The price point

24.07.2006

As a result, pricing is simplistic and formulaic at many companies. They either peg their prices to competitors' prices, called pricing to the market, or they add up production costs and tack on a standard markup, called cost-plus pricing.

A third and better approach, value pricing, involves segmenting buyers and setting prices based on the characteristics of each segment. For example, airlines guess that the business executive buying a ticket for a flight across the country next week will pay $1,000 for his seat, but the man planning a vacation for his family next summer won't pay more than $250 for the same seat. Value pricing requires good data mining and modeling capabilities as well as good analytic tools for understanding the results of pricing decisions.
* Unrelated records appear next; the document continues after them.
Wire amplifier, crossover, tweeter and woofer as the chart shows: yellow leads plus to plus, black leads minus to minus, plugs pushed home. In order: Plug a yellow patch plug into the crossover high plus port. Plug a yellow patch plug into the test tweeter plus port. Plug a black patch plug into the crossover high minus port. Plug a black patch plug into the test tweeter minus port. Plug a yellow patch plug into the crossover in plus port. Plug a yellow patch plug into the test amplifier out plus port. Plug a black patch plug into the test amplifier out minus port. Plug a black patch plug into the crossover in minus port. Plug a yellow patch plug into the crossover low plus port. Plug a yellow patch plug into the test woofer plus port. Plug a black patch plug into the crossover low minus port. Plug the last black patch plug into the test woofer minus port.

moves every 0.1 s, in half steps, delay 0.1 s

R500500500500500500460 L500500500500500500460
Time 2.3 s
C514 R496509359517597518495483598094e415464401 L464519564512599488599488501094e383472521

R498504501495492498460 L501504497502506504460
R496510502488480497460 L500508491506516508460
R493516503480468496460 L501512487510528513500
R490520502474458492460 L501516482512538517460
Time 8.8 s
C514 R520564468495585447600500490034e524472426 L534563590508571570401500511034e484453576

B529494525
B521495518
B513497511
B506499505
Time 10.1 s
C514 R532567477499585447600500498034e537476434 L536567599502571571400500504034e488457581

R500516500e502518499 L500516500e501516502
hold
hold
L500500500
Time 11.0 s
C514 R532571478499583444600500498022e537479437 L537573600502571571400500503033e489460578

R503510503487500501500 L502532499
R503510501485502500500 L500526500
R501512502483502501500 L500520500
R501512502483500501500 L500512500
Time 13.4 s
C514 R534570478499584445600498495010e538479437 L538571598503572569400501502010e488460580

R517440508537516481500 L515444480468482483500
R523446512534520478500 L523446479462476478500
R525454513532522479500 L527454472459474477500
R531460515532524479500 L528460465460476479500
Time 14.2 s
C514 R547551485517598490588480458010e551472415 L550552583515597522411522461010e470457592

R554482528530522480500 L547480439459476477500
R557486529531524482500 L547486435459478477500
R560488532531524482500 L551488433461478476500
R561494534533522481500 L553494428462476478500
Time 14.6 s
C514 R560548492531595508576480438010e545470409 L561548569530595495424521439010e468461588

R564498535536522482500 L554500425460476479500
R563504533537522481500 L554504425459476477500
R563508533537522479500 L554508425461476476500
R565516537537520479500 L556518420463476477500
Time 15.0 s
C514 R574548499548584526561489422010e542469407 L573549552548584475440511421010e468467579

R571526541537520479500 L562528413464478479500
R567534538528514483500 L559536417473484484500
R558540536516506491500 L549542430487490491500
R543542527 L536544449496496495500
Rich Farrell, vice president of information services at Piggly Wiggly Carolina Co., says that until 2005, the 115-store grocery chain used old-fashioned, ad hoc methods to set prices. "We knew the cost of product from suppliers. We had designated markups. We kind of knew what our competitors were offering, and it was a manual process," he says.
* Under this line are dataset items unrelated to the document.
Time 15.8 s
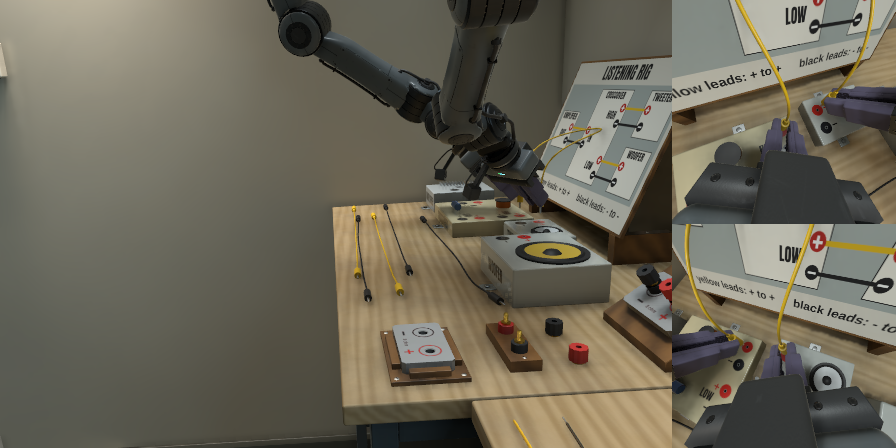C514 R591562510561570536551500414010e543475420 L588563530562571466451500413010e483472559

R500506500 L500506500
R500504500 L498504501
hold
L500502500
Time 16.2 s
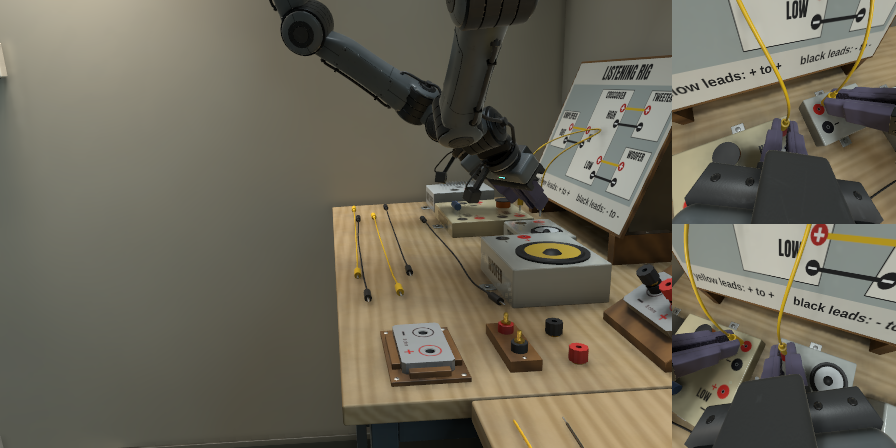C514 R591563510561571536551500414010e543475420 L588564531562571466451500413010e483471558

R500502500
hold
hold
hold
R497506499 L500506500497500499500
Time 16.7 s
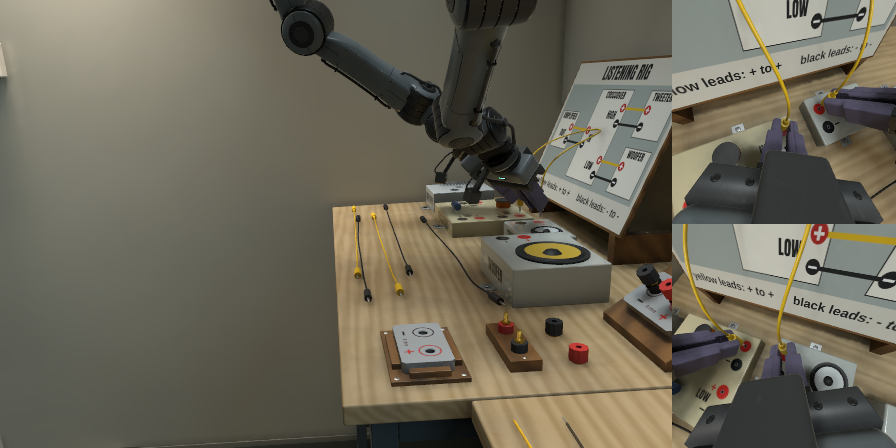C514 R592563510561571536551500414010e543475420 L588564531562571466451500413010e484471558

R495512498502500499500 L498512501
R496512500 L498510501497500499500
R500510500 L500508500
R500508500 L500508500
Now Piggly Wiggly uses the Consumer Demand Management service from DemandTec Inc. in San Carlos, Calif. Piggly Wiggly provides point-of-sale transaction histories and information about its 20,000 products to the model, which is run by DemandTec. It also specifies three objectives: Increase sales x percent, increase margins y percent, and maintain a favorable "price image" (neither too high nor too low compared with competitors). Suggested prices from the model, by product and store, go back to a pricing group at Piggly Wiggly.

The four-person pricing group is new, Farrell says. It has taken over the work previously done by buyers and others throughout the company while also maintaining the models run by DemandTec. "You need some dedicated people to manipulate and operate the model," Farrell says.